Karl Slezak zufolge verunglücken jährlich durchschnittlich sieben bis zehn deutsche Gleitschirmpiloten tödlich. Zudem würden dem DHV pro Jahr rund 100 Unfälle mit Verletzten gemeldet. „Gemessen an der Zahl von etwa 30 000 Gleitschirmfliegern in Deutschland ist das relativ wenig.“ Viele der Unglücke ereigneten sich im Ausland, „weil es beispielsweise in Österreich und in der Schweiz sehr schöne Fluggebiete gibt“. Ein Hauptgrund für Abstürze sei, dass die Piloten „sich bei der Einschätzung der Witterungs- und Windverhältnisse vertun“. Bei starker Thermik oder heftigem Wind könne der Schirm ins Rotieren geraten oder gar einklappen.
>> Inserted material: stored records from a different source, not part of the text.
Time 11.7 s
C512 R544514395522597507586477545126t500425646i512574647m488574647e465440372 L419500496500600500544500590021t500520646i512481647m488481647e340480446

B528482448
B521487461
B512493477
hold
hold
Dann erhöhe sich die Geschwindigkeit von den bei einem ruhigen Gleitflug üblichen 35 Stundenkilometern schnell auf ein Tempo von bis zu 80 Stundenkilometern, bei dem das Fluggerät nur schwer zu kontrollieren sei. Aber auch Leichtsinn und Selbstüberschätzung könnten schnell in kritische Situationen führen.

Es könne nicht behauptet werden, so Slezak, dass Anfänger am häufigsten verunglückten. Es zeige sich aber, dass die beiden Jahre nach der Lizenzerteilung die kritischsten seien. Die Erfahrung bei den Fliegern sei dann noch nicht sonderlich groß, doch die Risikobereitschaft steige an. Allerdings sei dieser statistische Wert nicht so signifikant, „dass man sagen könnte, danach passiert nichts mehr“.

Zahlen zum Deutschen Hängegleiterverband

Mitglieder:
Im Deutschen Hängegleiterverband (DHV) sind rund 35 000 Gleitschirm- und Drachenflieger organisiert – das sind etwa 90 Prozent aller Piloten in Deutschland. Damit ist der im Jahr 1979 gegründete DHV, der seinen Sitz im bayerischen Gmund am Tegernsee hat, der weltweit größte Zusammenschluss in diesem Bereich. Die meisten Piloten leben in Bayern (etwa 10 000 Mitglieder) und in Baden-Württemberg (circa 8500 Mitglieder).

Informationen
: Der DHV bietet auf seiner Internetseite, www.dhv.de umfangreiche Informationen rund um den Flugsport mit Gleitschirm und Drachen. Unter anderem erfahren Interessierte dort viel zum Thema Sicherheit.